I remember it feeling like a fortress of solitude it was a place to escape too, I used to love to go there during the golden hour because there was an opening in the trees as a few were cut down for telephone poles that allowed the orange glow of the sunset to seep through, it felt surreal, like something out of a movie, it was green. very very green!, 
Nobody else knew about it only my cousins, my sister and I but I used to go there a lot by myself and would be happy too. I still used to go as a teenager and climb the highest trees I could and Just chill out up there and watch the sunset, 


After my parents separated my time there started to become significantly less frequent but once in a blue moon when I visit my Dad and even to this day any time that I do I always go back to my little sanctuary, It has a hell of a lot of sentimental value to me. I've always felt sensitive to nature and light so I'm glad I did stuff like that when I was growing up."

Comments

  1. I really enjoyed reading these, Danni - very rich and lots to work with. When the time comes, your creative job will be to use exaggeration and scale to push the important stuff in these descriptions.

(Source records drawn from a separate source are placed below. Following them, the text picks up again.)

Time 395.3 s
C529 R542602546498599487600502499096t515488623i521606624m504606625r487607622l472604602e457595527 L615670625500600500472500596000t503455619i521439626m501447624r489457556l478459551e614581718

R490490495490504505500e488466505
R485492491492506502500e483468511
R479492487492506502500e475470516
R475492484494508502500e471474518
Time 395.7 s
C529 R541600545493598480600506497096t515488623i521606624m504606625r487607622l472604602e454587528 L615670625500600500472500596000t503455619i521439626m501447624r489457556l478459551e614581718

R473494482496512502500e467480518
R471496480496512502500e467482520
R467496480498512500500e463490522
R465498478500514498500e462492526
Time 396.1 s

What comes out very strongly from all of these descriptions is the sense of being safe, but also of 'collections' and sort of 'great heaps' of toys and 'stuff' and colour and lighting. You need to think about magic realism and the idea of drawing subjectively - so as if from the viewpoint of a child.

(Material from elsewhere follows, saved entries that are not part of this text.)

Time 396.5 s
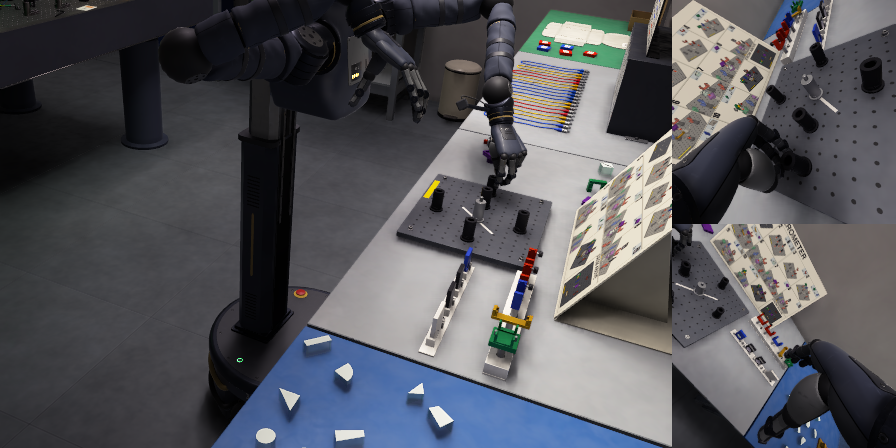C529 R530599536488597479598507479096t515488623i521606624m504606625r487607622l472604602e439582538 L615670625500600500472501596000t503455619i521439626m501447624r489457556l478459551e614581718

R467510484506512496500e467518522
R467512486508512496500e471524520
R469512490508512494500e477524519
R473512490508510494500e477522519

    One of the characteristics of medieval painting as how the importance of a subject would dictate its size in a composition - this is also true of how children draw: have a read of this:

    https://books.google.co.uk/books?id=9RktoatXGQ0C&pg=PA195&lpg=PA195&dq=medieval+painting+size+of+object+equals+importance&source=bl&ots=NUFjLVEei9&sig=iY3anaQpX11y93nfW3kOGYqe0DU&hl=en&sa=X&ved=0ahUKEwiX8JPsnsjWAhUBZVAKHT-JDwgQ6AEIMzAB#v=onepage&q=medieval%20painting%20size%20of%20object%20equals%20importance&f=false

    I think it would be really useful for you Danni, if, in addition to collecting these stories, you also do some research (as outlined in the book above) about the psychology of children's drawings and how children draw signals what they feel and think about what is important to them. Do this and learn to 'draw like a child thinks' and I'd suggest your thumbnailing etc (and ultimately your digital sets) will be much more interesting than just 'like-for-like' copies.